Dérivant de ce principe, le cycle Réflexio propose une série de conférences où les paroles d’artistes, de musiciens et de chercheurs s’offrent à la réflexion partagée, dans des moments d’échange où les énoncés de chacun et chacune deviennent autant d’échos d’échos. De l’audio-naturalisme à l’occultisme sonore, en passant par l’écoute des ondes électromagnétiques, un théâtre de poche, la présence performative des actions éphémères et le détournement des instruments dans l’improvisation, ces conférences abordent quelques-unes des préoccupations qui animent, aujourd’hui, les pratiques et la recherche dans les arts sonores, les musiques expérimentales et les sound studies.

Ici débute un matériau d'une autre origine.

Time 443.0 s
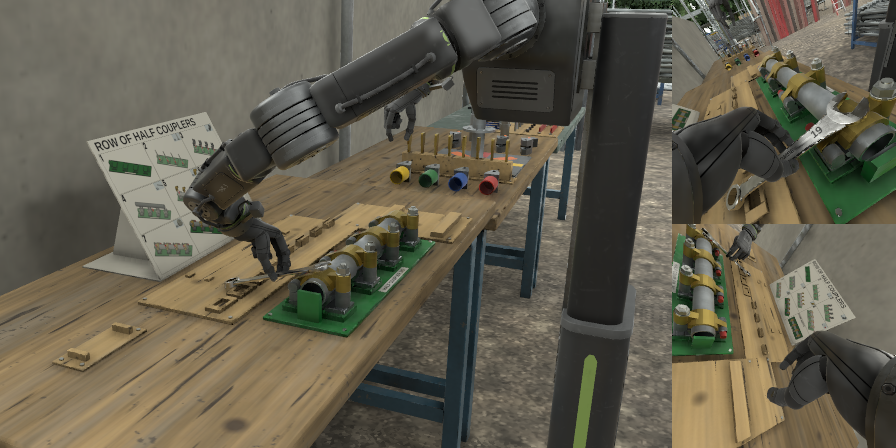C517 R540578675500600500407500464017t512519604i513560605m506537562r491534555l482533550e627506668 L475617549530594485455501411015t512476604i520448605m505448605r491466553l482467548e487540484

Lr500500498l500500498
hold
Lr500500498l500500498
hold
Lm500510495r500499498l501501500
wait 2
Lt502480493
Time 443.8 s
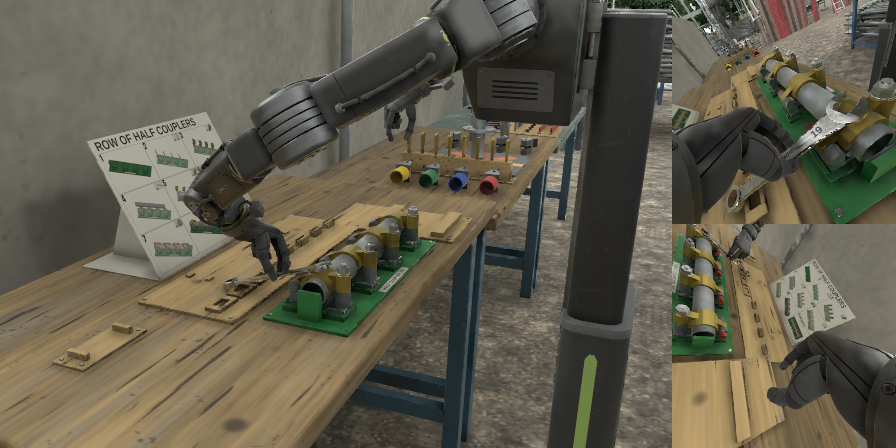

Le cycle est dirigé par Matthieu Saladin dans le cadre du séminaire de Master « Les usages du son dans la pratique artistique ».
Il est co-organisé avec l’université Paris 8 et les Instants Chavirés.


Oliver Brisson
Les pratiques brutes de la musique
Mardi 3 mars à 18h30
Université Paris 8

La pratique du battement concurremment continu et discontinu, les perceptions flottantes de durées et de distance, le jeu sur les extrêmes perceptifs de volume ou de fréquence, positif ou négatif, les modulations de flux et de signaux, c'est ici tout un langage qui s'appuie sur l'univers sensoriel, actif et réceptif, et dont l'usage se retrouve autant dans le champ des pratiques sonores expérimentales que dans l'observation clinique des personnes concernées par les particularités de développement psychique ou d'inscription atypique dans le champ social. Cet écho saisissant entre les pratiques de recherches sonores radicales et les pratiques radicales et spontanées mais souvent mal-entendues par l'entourage, des personnes relevant de ce qui socialement est devenu un handicap, offre l'opportunité de relire cela en faisant valoir la possibilité d'une rencontre en deçà de la parole. Un partage du sensible, de ce qui s'éprouve dans le corps, de cet indressable chez chacun dont seuls les espaces de création osent encore dire l'existence. Nous pourrions donc aborder l'expérimentation sonore comme une pratique qui peut, dès lors, trouver une écoute affranchie des relations asymétriques que les cadres institutionnels peinent à dépasser, et déloger ainsi le stigmate qui éclipse le sujet sous sa différence repérée.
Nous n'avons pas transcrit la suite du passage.